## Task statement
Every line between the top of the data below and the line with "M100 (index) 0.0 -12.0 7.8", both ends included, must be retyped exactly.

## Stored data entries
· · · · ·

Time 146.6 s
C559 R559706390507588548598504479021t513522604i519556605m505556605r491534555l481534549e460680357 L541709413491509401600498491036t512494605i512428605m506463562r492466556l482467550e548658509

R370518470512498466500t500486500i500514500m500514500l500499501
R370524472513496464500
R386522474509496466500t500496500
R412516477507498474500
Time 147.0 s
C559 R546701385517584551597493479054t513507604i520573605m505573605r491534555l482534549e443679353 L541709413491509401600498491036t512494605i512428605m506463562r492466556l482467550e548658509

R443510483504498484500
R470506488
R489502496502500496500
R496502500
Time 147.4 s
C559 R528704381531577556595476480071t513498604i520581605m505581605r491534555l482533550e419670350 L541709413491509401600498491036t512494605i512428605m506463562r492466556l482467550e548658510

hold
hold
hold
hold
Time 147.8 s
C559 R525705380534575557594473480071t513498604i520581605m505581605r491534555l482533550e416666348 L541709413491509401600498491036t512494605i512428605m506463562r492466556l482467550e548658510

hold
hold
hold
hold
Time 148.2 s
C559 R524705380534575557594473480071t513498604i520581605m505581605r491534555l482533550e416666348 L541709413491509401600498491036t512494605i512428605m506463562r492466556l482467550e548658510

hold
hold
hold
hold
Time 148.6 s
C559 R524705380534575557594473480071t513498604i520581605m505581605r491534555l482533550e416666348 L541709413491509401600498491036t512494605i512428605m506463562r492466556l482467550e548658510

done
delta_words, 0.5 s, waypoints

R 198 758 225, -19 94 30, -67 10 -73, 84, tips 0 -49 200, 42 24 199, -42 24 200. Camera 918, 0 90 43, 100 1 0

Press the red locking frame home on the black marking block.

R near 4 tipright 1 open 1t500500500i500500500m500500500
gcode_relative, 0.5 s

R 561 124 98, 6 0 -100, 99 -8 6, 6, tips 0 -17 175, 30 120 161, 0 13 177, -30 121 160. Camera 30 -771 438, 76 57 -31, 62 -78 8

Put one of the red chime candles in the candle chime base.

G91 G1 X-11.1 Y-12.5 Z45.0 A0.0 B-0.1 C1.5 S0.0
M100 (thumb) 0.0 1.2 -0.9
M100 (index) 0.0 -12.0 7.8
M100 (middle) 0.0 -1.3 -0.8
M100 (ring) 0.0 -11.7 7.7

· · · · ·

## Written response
Time 146.6 s
C559 R559706390507588548598504479021t513522604i519556605m505556605r491534555l481534549e460680357 L541709413491509401600498491036t512494605i512428605m506463562r492466556l482467550e548658509

R370518470512498466500t500486500i500514500m500514500l500499501
R370524472513496464500
R386522474509496466500t500496500
R412516477507498474500
Time 147.0 s
C559 R546701385517584551597493479054t513507604i520573605m505573605r491534555l482534549e443679353 L541709413491509401600498491036t512494605i512428605m506463562r492466556l482467550e548658509

R443510483504498484500
R470506488
R489502496502500496500
R496502500
Time 147.4 s
C559 R528704381531577556595476480071t513498604i520581605m505581605r491534555l482533550e419670350 L541709413491509401600498491036t512494605i512428605m506463562r492466556l482467550e548658510

hold
hold
hold
hold
Time 147.8 s
C559 R525705380534575557594473480071t513498604i520581605m505581605r491534555l482533550e416666348 L541709413491509401600498491036t512494605i512428605m506463562r492466556l482467550e548658510

hold
hold
hold
hold
Time 148.2 s
C559 R524705380534575557594473480071t513498604i520581605m505581605r491534555l482533550e416666348 L541709413491509401600498491036t512494605i512428605m506463562r492466556l482467550e548658510

hold
hold
hold
hold
Time 148.6 s
C559 R524705380534575557594473480071t513498604i520581605m505581605r491534555l482533550e416666348 L541709413491509401600498491036t512494605i512428605m506463562r492466556l482467550e548658510

done
delta_words, 0.5 s, waypoints

R 198 758 225, -19 94 30, -67 10 -73, 84, tips 0 -49 200, 42 24 199, -42 24 200. Camera 918, 0 90 43, 100 1 0

Press the red locking frame home on the black marking block.

R near 4 tipright 1 open 1t500500500i500500500m500500500
gcode_relative, 0.5 s

R 561 124 98, 6 0 -100, 99 -8 6, 6, tips 0 -17 175, 30 120 161, 0 13 177, -30 121 160. Camera 30 -771 438, 76 57 -31, 62 -78 8

Put one of the red chime candles in the candle chime base.

G91 G1 X-11.1 Y-12.5 Z45.0 A0.0 B-0.1 C1.5 S0.0
M100 (thumb) 0.0 1.2 -0.9
M100 (index) 0.0 -12.0 7.8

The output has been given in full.